Brent crude fell 75 cents, or 1.2%, to settle at $64.15 a barrel, while U.S. West Texas Intermediate (WTI) dropped 90 cents, or 1.5%, to close at $60.94.

Prices initially rose after a U.S. court ruled that President Trump exceeded his authority with sweeping tariffs, but optimism faded as administration officials downplayed the ruling’s impact and emphasized alternative legal tools. Analysts noted that key sector-specific tariffs remain in place, and uncertainty around trade policy continues.

Oil sentiment was also dampened by remarks from IEA chief Fatih Birol, who highlighted weak demand from China and persistent uncertainty tied to developments in Russia and Iran. Talks between the U.S. and Iran remain unresolved, with concerns fluctuating between the risk of conflict and the potential for a nuclear deal that could add Iranian barrels to global supply.

Investors also looked ahead to Saturday’s OPEC+ meeting, where the group is expected to approve another 411,000 barrels per day production hike for July. Analysts at ING see the group maintaining this pace through Q3 as it shifts focus toward protecting market share.
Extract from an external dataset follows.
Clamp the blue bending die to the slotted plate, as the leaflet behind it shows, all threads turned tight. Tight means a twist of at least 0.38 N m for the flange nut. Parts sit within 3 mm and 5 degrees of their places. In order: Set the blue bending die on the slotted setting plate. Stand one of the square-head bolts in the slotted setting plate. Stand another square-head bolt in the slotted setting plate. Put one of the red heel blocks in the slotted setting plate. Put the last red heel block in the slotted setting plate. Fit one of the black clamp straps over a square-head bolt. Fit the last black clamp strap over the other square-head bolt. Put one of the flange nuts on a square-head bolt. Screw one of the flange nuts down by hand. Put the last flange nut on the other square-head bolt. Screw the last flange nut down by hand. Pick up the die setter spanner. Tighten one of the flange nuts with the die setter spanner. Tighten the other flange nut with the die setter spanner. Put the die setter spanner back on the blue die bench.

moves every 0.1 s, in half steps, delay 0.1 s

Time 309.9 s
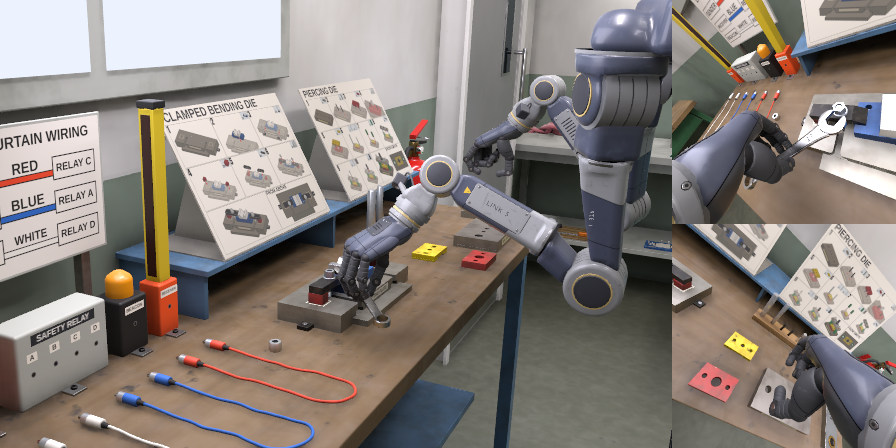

Adding to supply-related developments, Chevron’s operations in Venezuela have ended following the expiration of its license, which had allowed it to export roughly 290,000 barrels per day—over one-third of Venezuela’s total output.

Despite the broader downtrend, prices found some support late in the session after U.S. government data showed a surprise 2.8-million-barrel draw in crude inventories, against expectations of a slight build. In Canada, ongoing wildfires in Alberta prompted evacuations and production cuts, raising further concerns over potential supply disruptions.